Summary
This module focused on configuring secure password policies, which is one of the most important responsibilities for an Enterprise Administrator. Organizations must ensure that access to their company data on Microsoft 365 is always secure. Additionally, the data must also be protected from unauthorized access.
You learned that Microsoft 365 includes various password management features that are maintained through password policies. Password policies require users to complete actions that increase password protection. These tasks can include:
- changing passwords at specified intervals
- creating complex passwords
- resetting their own passwords
- signing in with multifactor authentication
This module also examined how pass-through authentication simplifies user authentication for organizations with a hybrid Microsoft 365 deployment. Until recently, deployment and management of the locally deployed AD FS infrastructure was often too demanding and too complex for some organizations. However, Microsoft Entra pass-through authentication helps ensure that password validation for services that rely on Microsoft Entra ID is always run against an on-premises Active Directory.
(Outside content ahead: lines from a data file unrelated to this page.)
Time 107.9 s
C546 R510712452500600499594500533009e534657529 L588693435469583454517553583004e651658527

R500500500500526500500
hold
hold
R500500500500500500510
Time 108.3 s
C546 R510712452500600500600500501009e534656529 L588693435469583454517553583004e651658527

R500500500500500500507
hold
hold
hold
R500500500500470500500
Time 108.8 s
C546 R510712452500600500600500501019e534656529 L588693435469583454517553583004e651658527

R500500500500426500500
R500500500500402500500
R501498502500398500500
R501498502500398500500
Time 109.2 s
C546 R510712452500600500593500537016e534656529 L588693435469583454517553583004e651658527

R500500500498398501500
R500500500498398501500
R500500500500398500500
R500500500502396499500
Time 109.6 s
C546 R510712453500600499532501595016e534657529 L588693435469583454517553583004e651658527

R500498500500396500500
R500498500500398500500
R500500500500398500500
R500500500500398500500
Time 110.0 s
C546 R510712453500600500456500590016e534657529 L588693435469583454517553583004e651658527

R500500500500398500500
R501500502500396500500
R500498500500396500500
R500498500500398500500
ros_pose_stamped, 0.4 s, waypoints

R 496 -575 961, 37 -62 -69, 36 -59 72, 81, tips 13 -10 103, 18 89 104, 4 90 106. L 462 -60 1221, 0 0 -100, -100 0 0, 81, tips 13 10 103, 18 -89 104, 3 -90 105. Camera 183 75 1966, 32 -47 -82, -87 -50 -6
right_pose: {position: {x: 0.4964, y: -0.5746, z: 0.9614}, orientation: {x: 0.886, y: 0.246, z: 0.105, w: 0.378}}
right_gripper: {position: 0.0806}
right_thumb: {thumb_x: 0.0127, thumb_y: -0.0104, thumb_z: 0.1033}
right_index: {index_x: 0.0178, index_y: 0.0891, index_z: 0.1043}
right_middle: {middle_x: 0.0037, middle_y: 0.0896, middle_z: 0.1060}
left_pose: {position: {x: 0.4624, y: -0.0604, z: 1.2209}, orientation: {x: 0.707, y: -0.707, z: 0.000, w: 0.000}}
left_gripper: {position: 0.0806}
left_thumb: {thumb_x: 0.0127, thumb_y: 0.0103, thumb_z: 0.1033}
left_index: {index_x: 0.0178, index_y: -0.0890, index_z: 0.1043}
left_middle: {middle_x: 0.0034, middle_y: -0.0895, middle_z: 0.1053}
This module also examined how multifactor authentication in Microsoft 365 helps increase security. Multifactor authentication requires users to provide a user name and a password while signing in along with a second authentication method. The second authentication method might be acknowledging a phone call, text message, or an app notification on their smartphone. If the user names, passwords, and second authentication method are verified, the users can sign in to Microsoft 365. You also learned that you can enable users who authenticate from a federated, on-premises directory for multifactor authentication.
You also learned about two other password management features - self-service password reset (SSPR) and smart lockout. SSPR enables users to reset their own password without requiring intervention by an administrator. Smart Lockout locks out bad actors who are trying to guess users’ passwords or use brute-force methods to gain access. It can recognize sign-ins coming from valid users and treat them differently than ones of attackers and other unknown sources. Smart Lockout locks out the attackers, while letting your users continue to access their accounts and be productive.
The module concluded by examining how to further secure user access through entitlement packages and conditional access policies. Microsoft Entra entitlement management can help an organization efficiently manage access to groups, applications, and SharePoint Online sites for internal users. It can also do the same for users outside the organization who need access to those resources. Conditional access policies, on the other hand, protect regulated content by requiring certain criteria to be met before granting access to the content.